Neural Time-Reversed Generalized Riccati Equation
This addresses the computational inefficiency of traditional Hamiltonian methods in optimal control, offering a more practical solution for applications in robotics, finance, and engineering, though it appears incremental as it builds on existing neural and LQ problem concepts.
The paper tackles the challenge of solving optimal control problems without relying on forward-backward algorithms by introducing a neural-based approach that works forward-in-time, using neural networks for state dynamics and costate estimation with a novel local policy called the time-reversed generalized Riccati equation, supported by experimental results from various case studies.

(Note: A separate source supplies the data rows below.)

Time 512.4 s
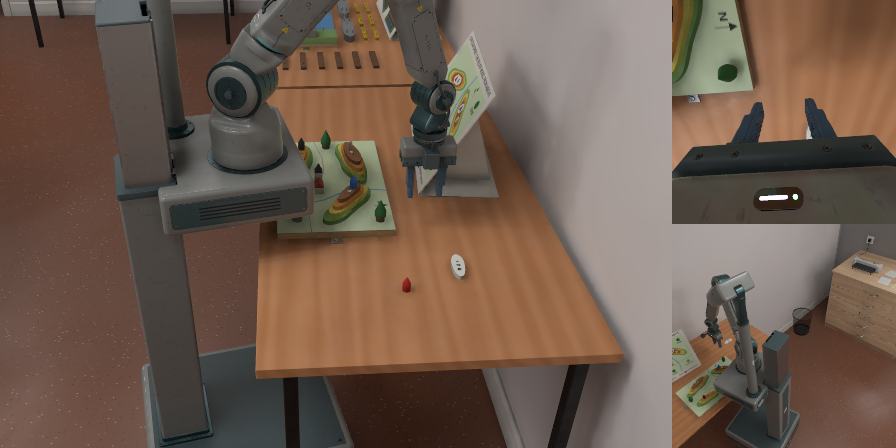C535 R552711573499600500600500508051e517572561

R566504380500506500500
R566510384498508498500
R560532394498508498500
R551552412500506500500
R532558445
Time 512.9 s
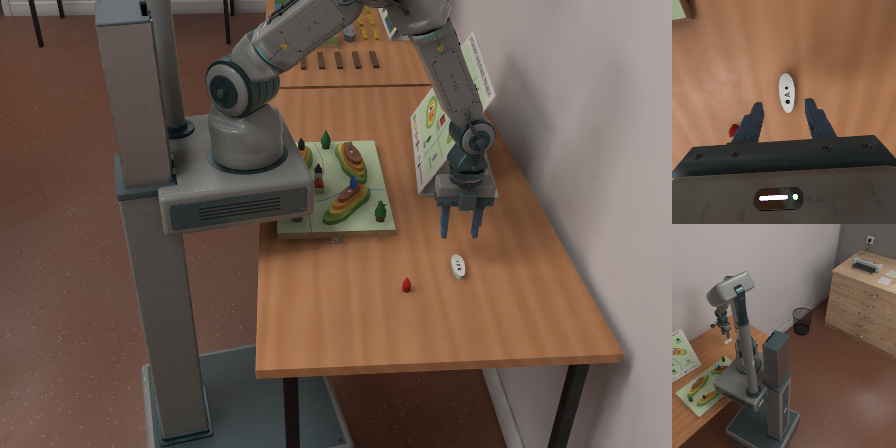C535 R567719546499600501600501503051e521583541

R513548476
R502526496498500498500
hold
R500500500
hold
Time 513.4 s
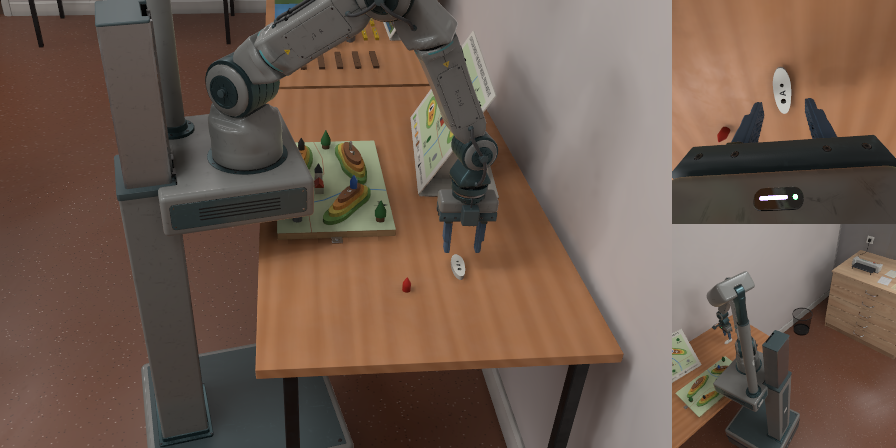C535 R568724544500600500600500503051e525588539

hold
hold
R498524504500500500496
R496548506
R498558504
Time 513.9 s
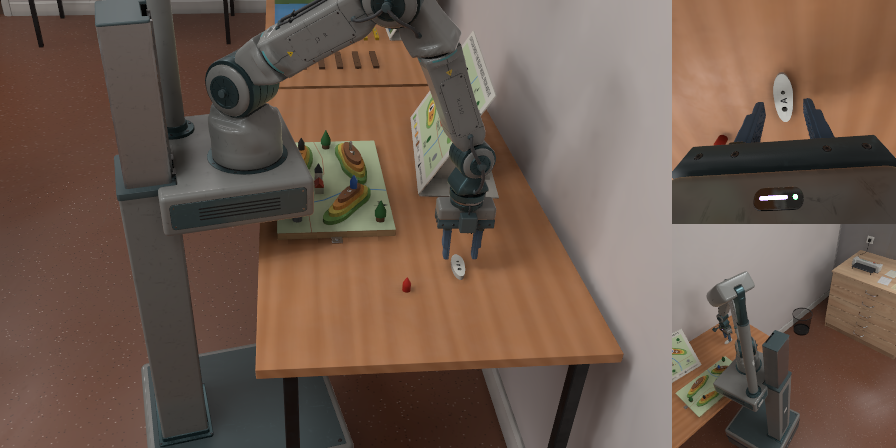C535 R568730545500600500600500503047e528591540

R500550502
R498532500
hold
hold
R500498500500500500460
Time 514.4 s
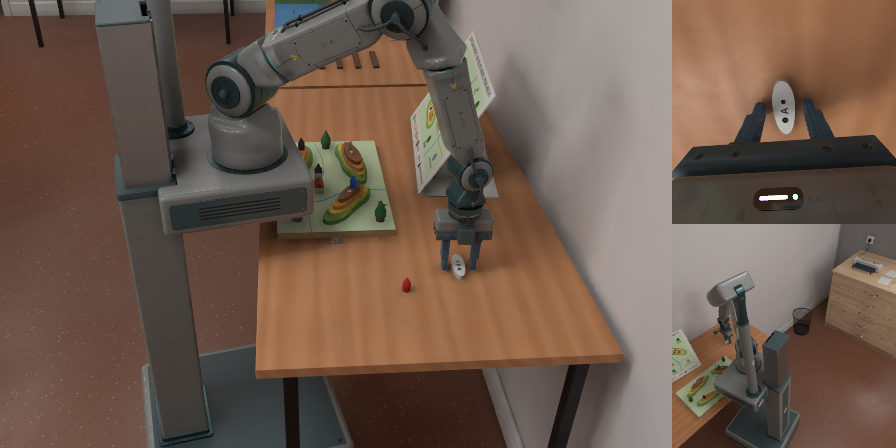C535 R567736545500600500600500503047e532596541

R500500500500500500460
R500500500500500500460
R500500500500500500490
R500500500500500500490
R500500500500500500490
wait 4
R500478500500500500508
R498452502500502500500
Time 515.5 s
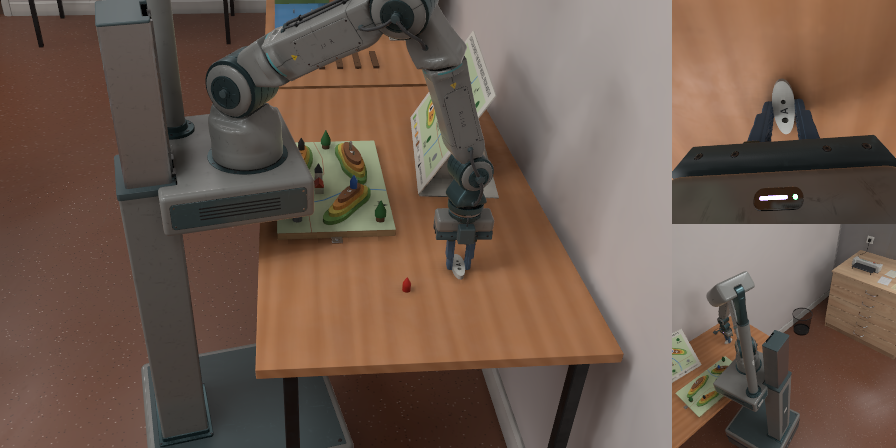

Optimal control deals with optimization problems in which variables steer a dynamical system, and its outcome contributes to the objective function. Two classical approaches to solving these problems are Dynamic Programming and the Pontryagin Maximum Principle. In both approaches, Hamiltonian equations offer an interpretation of optimality through auxiliary variables known as costates. However, Hamiltonian equations are rarely used due to their reliance on forward-backward algorithms across the entire temporal domain. This paper introduces a novel neural-based approach to optimal control, with the aim of working forward-in-time. Neural networks are employed not only for implementing state dynamics but also for estimating costate variables. The parameters of the latter network are determined at each time step using a newly introduced local policy referred to as the time-reversed generalized Riccati equation. This policy is inspired by a result discussed in the Linear Quadratic (LQ) problem, which we conjecture stabilizes state dynamics. We support this conjecture by discussing experimental results from a range of optimal control case studies.